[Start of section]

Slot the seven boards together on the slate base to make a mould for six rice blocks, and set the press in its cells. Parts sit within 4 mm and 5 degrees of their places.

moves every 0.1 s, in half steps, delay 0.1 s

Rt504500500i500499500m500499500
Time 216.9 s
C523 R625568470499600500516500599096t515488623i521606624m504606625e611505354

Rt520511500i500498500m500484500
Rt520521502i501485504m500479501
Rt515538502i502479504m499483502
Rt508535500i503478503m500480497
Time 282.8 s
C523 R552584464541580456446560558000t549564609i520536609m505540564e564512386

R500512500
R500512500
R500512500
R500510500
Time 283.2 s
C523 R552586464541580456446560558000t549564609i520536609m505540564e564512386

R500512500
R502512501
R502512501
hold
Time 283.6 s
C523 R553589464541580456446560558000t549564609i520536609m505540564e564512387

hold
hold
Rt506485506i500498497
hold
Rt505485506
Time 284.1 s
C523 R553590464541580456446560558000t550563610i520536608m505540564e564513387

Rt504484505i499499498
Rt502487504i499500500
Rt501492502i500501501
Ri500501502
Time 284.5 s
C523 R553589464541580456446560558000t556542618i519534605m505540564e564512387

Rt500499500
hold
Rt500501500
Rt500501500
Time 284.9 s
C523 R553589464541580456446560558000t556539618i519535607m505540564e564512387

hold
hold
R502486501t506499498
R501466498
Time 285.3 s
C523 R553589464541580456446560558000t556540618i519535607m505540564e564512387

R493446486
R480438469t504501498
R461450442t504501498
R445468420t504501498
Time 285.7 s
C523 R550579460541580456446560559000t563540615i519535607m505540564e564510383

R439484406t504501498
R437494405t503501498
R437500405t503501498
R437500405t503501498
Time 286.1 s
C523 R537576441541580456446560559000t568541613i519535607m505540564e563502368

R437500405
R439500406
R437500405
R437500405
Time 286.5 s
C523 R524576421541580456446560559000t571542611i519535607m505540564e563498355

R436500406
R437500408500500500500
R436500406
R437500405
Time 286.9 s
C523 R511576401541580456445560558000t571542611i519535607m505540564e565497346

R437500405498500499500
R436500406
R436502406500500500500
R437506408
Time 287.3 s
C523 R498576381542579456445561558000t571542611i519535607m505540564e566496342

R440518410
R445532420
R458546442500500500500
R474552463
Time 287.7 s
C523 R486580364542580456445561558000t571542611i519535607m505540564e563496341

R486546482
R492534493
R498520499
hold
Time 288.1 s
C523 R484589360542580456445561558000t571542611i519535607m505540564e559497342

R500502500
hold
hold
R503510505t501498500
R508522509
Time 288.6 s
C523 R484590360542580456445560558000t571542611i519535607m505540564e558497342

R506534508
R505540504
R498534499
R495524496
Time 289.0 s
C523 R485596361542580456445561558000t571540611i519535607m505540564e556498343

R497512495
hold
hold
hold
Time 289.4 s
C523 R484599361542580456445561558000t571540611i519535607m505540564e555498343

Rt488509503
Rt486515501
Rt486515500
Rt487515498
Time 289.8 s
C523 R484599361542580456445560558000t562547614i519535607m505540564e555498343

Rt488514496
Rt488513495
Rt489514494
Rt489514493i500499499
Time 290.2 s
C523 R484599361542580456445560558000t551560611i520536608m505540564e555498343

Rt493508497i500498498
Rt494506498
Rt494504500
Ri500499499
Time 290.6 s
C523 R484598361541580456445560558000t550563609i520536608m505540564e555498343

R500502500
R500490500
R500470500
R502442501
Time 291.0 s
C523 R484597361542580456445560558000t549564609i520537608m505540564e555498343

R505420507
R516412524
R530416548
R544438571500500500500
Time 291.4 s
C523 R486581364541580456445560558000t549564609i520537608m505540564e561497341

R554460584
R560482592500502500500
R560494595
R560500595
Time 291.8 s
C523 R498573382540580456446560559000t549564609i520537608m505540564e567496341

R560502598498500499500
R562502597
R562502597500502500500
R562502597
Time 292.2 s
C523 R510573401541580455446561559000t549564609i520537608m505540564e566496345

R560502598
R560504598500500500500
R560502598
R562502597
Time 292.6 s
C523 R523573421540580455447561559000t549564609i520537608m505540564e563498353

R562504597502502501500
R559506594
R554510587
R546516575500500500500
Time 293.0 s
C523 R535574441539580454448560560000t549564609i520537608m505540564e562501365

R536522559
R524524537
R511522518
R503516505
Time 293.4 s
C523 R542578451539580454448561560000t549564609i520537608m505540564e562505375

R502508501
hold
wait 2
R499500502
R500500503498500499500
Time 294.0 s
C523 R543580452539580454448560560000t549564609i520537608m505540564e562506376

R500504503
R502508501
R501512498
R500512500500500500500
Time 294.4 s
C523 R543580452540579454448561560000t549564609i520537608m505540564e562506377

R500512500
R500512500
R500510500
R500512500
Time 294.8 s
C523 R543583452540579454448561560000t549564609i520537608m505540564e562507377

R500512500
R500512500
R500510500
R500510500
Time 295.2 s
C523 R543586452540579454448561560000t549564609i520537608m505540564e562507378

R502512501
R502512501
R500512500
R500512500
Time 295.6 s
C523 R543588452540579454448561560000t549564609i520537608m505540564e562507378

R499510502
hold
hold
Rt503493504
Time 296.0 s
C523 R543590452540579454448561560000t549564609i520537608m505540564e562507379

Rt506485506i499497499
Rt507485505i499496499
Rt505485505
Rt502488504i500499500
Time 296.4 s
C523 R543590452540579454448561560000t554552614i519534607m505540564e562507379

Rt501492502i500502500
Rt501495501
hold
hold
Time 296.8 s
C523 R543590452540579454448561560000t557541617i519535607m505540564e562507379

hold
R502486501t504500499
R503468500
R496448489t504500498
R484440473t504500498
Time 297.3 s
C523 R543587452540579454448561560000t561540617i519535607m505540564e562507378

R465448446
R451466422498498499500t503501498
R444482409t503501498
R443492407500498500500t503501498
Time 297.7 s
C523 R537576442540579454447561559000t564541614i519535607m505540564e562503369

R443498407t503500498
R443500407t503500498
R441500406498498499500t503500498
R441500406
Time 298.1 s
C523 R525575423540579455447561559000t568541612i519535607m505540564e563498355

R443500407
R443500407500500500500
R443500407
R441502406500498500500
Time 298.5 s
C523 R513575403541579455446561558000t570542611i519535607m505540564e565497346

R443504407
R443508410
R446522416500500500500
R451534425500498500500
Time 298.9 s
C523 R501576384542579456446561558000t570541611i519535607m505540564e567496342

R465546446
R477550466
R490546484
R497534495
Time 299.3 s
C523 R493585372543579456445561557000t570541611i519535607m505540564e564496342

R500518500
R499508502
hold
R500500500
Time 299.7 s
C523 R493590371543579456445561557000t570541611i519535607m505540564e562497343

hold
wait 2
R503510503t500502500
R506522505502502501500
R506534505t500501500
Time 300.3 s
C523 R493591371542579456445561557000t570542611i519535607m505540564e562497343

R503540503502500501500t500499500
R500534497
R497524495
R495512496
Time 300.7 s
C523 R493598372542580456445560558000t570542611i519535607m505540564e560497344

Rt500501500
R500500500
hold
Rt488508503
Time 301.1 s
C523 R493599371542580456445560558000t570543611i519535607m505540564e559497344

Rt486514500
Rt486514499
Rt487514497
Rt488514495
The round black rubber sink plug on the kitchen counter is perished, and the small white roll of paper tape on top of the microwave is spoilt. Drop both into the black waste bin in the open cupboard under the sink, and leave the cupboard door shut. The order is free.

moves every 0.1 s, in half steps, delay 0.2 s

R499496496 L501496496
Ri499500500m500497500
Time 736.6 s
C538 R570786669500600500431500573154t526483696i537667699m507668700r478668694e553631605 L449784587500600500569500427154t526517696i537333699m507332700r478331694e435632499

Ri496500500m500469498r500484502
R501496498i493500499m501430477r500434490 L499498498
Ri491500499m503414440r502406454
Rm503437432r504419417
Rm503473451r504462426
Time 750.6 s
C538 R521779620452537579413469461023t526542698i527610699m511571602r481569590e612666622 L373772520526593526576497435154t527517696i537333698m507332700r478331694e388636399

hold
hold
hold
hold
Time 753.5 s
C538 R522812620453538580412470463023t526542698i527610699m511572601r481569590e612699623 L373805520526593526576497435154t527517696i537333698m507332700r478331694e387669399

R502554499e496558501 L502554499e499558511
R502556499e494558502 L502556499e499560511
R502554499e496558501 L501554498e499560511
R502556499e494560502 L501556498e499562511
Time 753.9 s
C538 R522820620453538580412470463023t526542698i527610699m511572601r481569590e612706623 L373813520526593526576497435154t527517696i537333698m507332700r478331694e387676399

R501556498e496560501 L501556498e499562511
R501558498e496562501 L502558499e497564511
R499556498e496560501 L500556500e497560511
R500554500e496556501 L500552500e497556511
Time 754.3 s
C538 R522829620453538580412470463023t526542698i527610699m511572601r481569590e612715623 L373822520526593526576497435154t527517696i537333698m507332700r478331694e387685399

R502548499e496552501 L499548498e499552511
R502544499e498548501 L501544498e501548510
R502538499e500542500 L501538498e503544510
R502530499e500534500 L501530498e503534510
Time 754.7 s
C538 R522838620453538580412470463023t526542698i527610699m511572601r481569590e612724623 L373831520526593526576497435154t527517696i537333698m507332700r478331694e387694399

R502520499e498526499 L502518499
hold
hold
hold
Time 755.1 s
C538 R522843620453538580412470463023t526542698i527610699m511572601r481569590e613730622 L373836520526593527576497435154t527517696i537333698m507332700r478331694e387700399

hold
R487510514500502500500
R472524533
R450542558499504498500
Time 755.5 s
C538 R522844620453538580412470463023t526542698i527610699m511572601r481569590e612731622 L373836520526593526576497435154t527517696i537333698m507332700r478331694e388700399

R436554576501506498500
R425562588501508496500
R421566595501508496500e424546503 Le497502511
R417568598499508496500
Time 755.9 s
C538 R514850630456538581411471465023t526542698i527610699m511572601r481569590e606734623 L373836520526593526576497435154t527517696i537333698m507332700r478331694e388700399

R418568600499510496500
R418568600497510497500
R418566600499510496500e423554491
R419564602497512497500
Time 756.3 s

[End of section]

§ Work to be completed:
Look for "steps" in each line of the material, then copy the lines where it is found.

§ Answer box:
moves every 0.1 s, in half steps, delay 0.1 s
moves every 0.1 s, in half steps, delay 0.2 s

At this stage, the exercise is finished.